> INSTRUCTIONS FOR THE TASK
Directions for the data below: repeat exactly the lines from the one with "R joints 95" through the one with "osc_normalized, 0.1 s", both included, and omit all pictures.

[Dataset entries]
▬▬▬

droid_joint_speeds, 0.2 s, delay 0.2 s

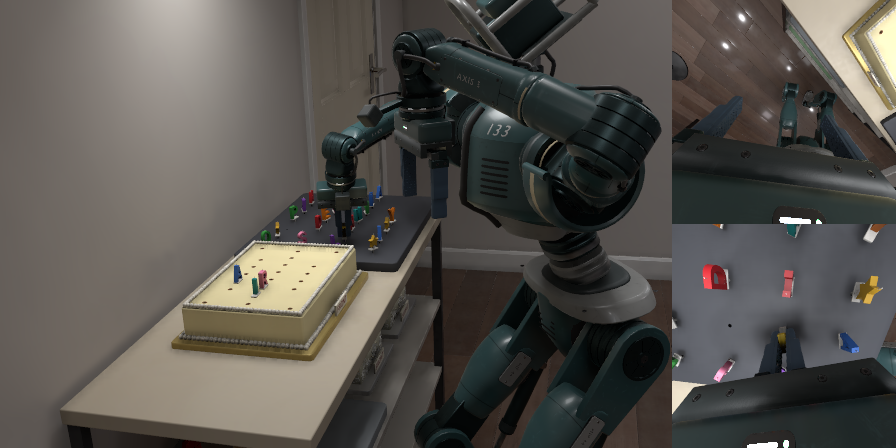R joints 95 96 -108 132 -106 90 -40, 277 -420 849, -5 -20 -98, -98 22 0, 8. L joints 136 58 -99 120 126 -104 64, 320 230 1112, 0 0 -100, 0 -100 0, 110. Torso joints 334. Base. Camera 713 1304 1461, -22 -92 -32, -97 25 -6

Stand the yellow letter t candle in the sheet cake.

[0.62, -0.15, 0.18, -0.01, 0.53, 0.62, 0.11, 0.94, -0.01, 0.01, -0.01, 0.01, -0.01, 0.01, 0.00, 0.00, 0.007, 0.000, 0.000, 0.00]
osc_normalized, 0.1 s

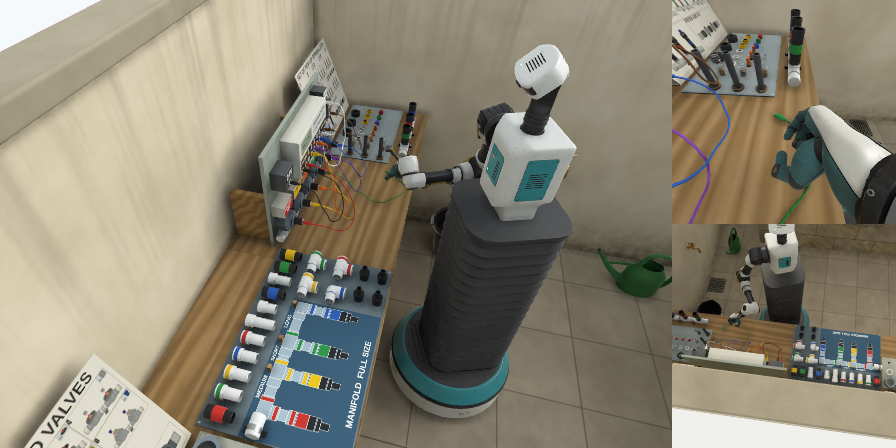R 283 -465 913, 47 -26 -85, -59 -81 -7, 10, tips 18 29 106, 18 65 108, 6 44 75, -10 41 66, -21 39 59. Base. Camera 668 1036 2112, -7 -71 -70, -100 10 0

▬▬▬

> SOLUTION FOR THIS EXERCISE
R joints 95 96 -108 132 -106 90 -40, 277 -420 849, -5 -20 -98, -98 22 0, 8. L joints 136 58 -99 120 126 -104 64, 320 230 1112, 0 0 -100, 0 -100 0, 110. Torso joints 334. Base. Camera 713 1304 1461, -22 -92 -32, -97 25 -6

Stand the yellow letter t candle in the sheet cake.

[0.62, -0.15, 0.18, -0.01, 0.53, 0.62, 0.11, 0.94, -0.01, 0.01, -0.01, 0.01, -0.01, 0.01, 0.00, 0.00, 0.007, 0.000, 0.000, 0.00]
osc_normalized, 0.1 s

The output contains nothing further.